This spellchecker validates the words in a text string and returns a list of words that fail to validate.
The project was developed mainly for the purpose of validating the text fields of the dataset metadata for the NSF NCAR Research Data Archive. This means that the dictionary is mainly geoscience- and dataset-focused, and you might not find words, like 'beautiful' for example, that you otherwise expect to find. There is a way to add words to the dictionary, but be aware that if you want to use it for more general use, it will likely require numerous additions.
Use the package manager pip to install dsspellchecker.
From within your python environment:
- run
pip install git+https://github.com/NCAR/rda-dsspellchecker
- build the spellchecker database from the command line:
dsspellchecker_manage build_db
from dsspellchecker import SpellChecker
spell_checker = SpellChecker()
print(spell_checker.ready)
# True if the spellchecker is ready, False if error
print(spell_checker.error)
# '' for no error (ready == True), otherwise some message
# check some text
spell_checker.check("This dataset contains data from a reanalysis model. Parameters include "
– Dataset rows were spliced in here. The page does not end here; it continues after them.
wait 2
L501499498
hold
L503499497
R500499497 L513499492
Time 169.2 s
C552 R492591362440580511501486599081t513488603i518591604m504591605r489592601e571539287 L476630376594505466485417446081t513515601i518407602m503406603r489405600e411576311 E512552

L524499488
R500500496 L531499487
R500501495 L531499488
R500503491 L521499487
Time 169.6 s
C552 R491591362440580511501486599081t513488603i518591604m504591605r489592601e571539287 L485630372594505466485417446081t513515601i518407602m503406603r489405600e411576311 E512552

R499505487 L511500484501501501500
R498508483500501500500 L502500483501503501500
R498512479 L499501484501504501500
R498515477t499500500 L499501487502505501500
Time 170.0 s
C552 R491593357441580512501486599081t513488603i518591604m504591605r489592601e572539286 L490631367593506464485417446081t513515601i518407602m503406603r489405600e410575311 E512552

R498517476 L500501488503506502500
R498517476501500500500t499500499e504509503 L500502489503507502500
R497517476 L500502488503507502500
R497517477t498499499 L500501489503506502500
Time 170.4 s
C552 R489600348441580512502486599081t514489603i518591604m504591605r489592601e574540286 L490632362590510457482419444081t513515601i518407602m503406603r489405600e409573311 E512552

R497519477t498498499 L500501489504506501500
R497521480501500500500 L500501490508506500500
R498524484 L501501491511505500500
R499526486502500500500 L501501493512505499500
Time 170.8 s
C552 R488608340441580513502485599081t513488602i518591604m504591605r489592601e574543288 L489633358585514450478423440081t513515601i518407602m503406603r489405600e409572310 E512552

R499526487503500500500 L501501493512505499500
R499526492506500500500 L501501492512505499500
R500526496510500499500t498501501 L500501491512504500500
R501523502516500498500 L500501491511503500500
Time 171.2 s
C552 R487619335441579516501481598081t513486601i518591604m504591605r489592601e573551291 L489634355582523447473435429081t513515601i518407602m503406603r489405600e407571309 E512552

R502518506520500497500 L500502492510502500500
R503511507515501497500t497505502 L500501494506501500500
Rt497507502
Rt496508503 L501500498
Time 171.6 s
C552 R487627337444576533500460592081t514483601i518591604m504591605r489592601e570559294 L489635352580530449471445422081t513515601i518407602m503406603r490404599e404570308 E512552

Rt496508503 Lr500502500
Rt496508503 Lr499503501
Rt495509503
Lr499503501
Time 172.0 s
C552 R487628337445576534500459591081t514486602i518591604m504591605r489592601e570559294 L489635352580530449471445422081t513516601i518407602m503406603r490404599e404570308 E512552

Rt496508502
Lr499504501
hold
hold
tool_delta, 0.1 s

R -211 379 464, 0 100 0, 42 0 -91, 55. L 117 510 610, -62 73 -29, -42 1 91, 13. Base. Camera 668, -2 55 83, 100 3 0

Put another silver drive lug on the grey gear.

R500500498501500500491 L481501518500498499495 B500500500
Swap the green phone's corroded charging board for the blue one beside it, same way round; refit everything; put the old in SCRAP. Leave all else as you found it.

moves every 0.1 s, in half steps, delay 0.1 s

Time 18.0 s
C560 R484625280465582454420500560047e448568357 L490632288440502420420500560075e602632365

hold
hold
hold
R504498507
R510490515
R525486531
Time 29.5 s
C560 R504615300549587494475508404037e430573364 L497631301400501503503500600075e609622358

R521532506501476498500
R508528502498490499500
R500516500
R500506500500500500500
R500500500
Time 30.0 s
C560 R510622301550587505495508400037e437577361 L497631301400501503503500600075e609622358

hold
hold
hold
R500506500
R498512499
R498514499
"temperature at 2 meters and winds at 10 meters.")
print(spell_checker.misspelled_words)
# prints [] because all words validate
# check some text with two misspellings
spell_checker.check("This datset contains data from a reanalysis model. Parmeters include "
"temperature at 2 meters and winds at 10 meters.")
print(spell_checker.misspelled_words)
# prints ['datset', 'Parmeters'] for the two misspelled words
The dictionary is divided up into several word lists. Some of this is functional (affects the way the spellchecker does validation) and some of this is simply organizational (grouping of like words). The various lists and their functions follow:
general.lst: list of "everyday" words; the spellchecker will validate words case-insensitively against these entries (e.g. 'world', 'World', and 'wORld' will all validate as being spelled correctly)
acronyms.lst: list of acronyms and their full descriptions; the spellchecker will validate words exactly against the acronyms and the words in the full descriptions (e.g. 'NCAR' will validate, but 'nCAR' will not; from NCAR's description, the words 'National', 'Center', 'for', 'Atmospheric', 'Research' will also validate)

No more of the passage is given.